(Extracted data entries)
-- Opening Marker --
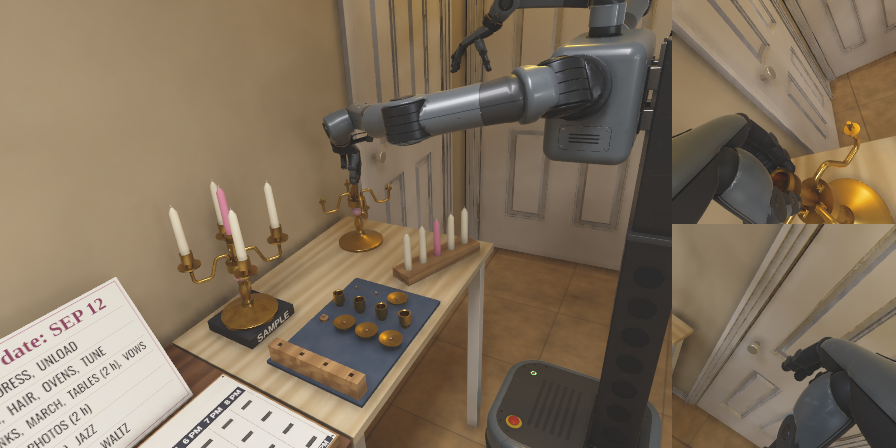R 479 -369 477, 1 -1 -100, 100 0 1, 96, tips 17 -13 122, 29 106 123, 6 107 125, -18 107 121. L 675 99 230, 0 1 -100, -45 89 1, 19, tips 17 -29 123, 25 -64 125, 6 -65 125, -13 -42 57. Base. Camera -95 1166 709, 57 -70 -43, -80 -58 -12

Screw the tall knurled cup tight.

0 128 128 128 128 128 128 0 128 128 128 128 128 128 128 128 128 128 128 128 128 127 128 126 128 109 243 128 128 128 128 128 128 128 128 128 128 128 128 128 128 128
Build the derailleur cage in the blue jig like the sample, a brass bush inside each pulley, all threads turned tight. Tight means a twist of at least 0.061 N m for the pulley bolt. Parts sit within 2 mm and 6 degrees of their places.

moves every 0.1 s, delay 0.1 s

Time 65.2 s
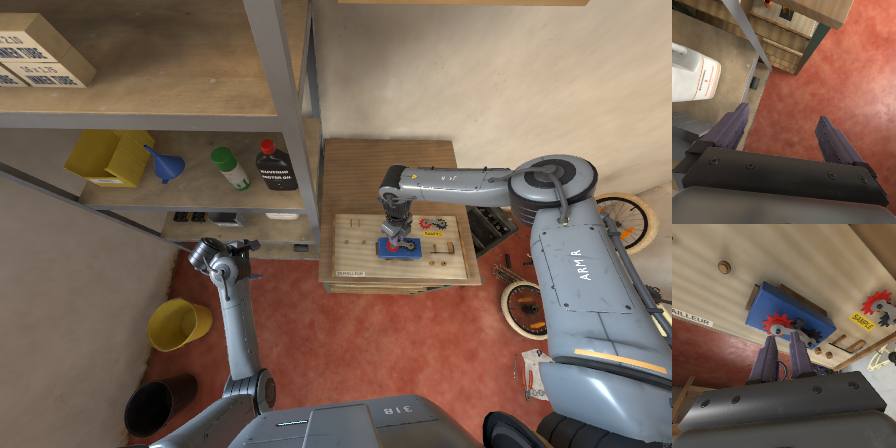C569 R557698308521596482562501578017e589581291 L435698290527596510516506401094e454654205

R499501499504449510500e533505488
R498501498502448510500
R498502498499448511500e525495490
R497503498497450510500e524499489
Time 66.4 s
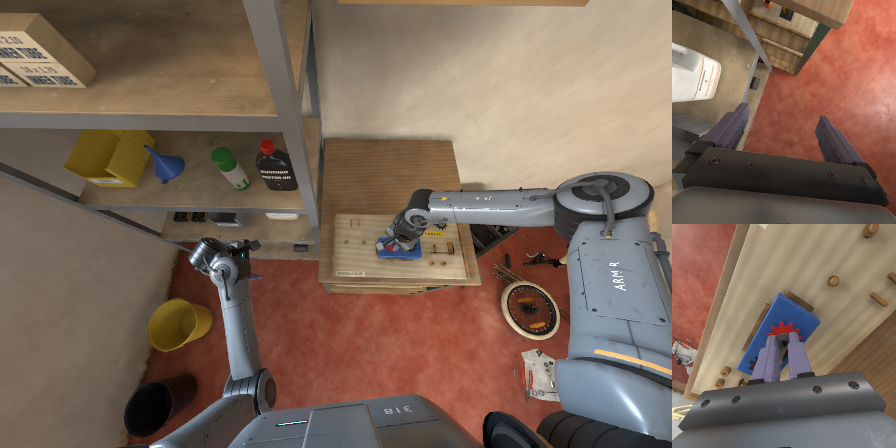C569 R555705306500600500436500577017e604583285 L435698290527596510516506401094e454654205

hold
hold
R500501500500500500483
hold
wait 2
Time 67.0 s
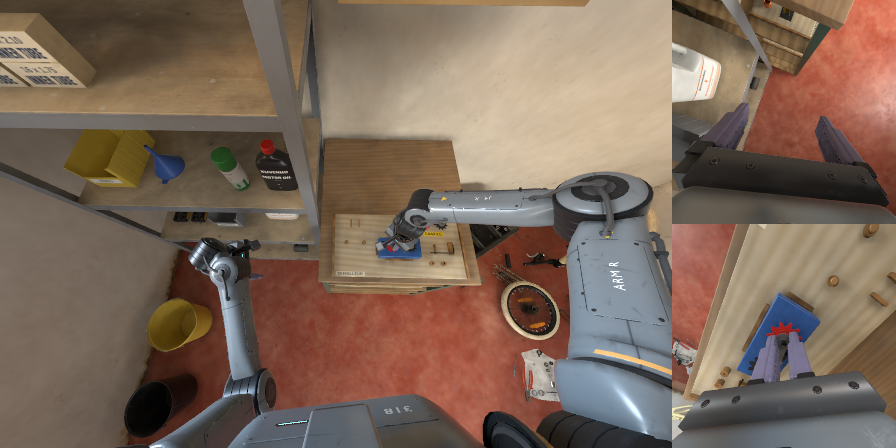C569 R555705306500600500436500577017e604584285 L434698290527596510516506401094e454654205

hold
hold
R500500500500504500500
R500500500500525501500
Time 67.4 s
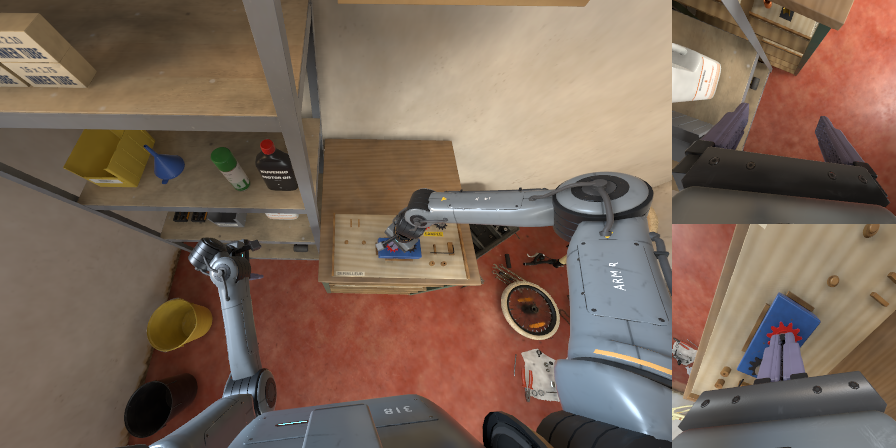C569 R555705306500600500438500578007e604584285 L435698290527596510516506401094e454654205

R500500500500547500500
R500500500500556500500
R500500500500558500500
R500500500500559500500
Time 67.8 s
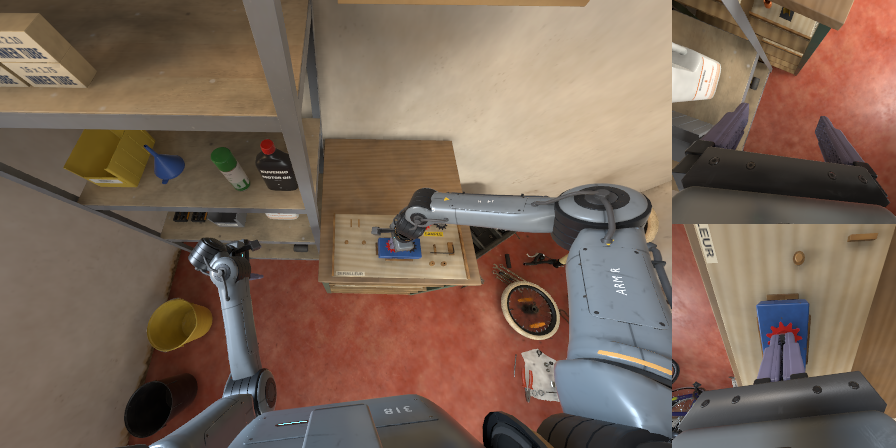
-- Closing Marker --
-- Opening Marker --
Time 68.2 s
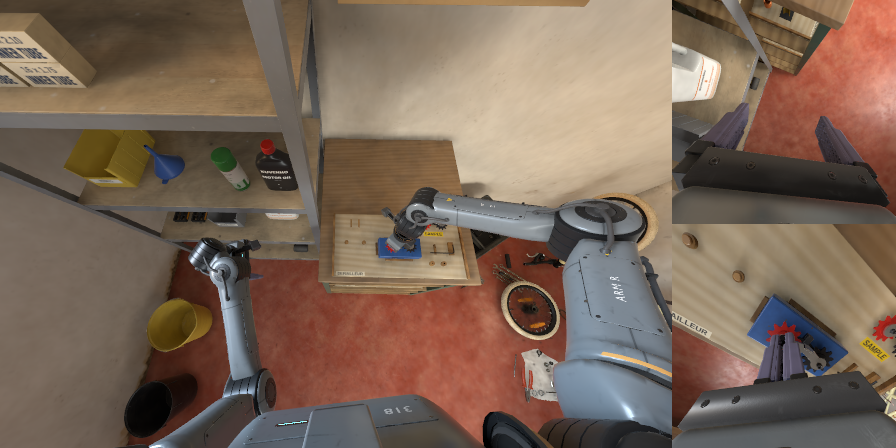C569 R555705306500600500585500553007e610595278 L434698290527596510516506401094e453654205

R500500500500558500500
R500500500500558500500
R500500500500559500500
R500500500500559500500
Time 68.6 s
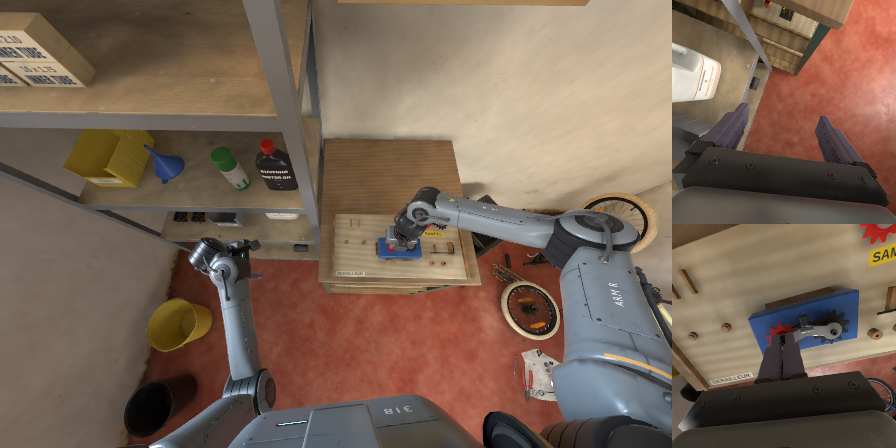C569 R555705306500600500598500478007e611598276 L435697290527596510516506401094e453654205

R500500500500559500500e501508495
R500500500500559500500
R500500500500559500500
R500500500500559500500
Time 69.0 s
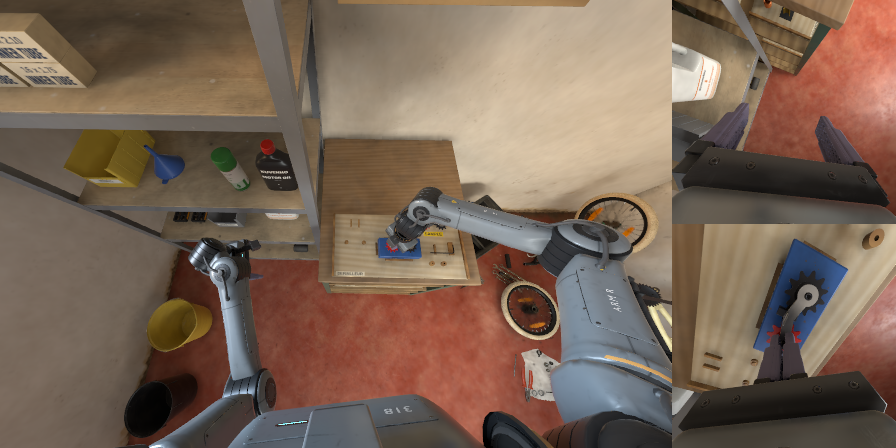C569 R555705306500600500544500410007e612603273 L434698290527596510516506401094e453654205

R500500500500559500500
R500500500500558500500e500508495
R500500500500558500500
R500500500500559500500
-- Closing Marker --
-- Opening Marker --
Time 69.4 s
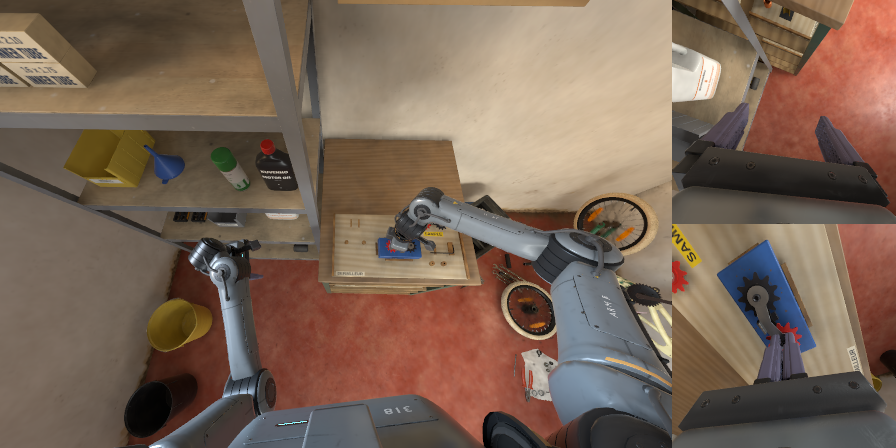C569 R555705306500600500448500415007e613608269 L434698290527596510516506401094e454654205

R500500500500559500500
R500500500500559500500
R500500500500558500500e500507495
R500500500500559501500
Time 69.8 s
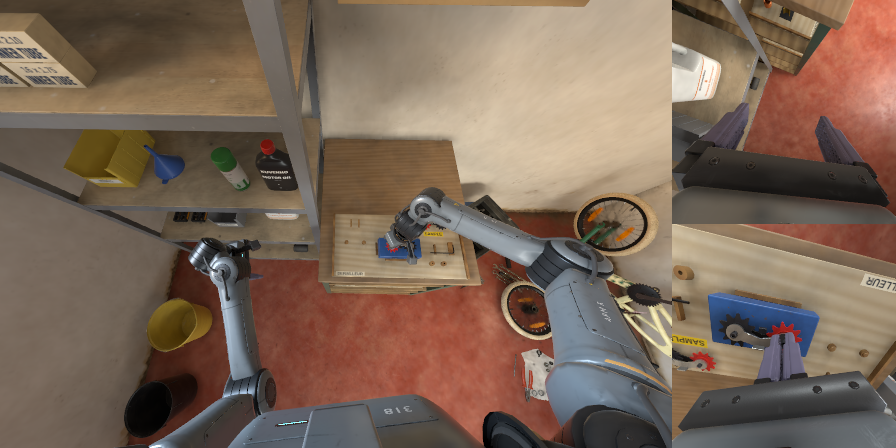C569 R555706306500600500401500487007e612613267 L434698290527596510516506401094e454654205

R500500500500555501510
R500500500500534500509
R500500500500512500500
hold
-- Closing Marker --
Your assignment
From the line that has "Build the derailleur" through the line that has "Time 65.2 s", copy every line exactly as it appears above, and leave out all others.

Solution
Build the derailleur cage in the blue jig like the sample, a brass bush inside each pulley, all threads turned tight. Tight means a twist of at least 0.061 N m for the pulley bolt. Parts sit within 2 mm and 6 degrees of their places.

moves every 0.1 s, delay 0.1 s

Time 65.2 s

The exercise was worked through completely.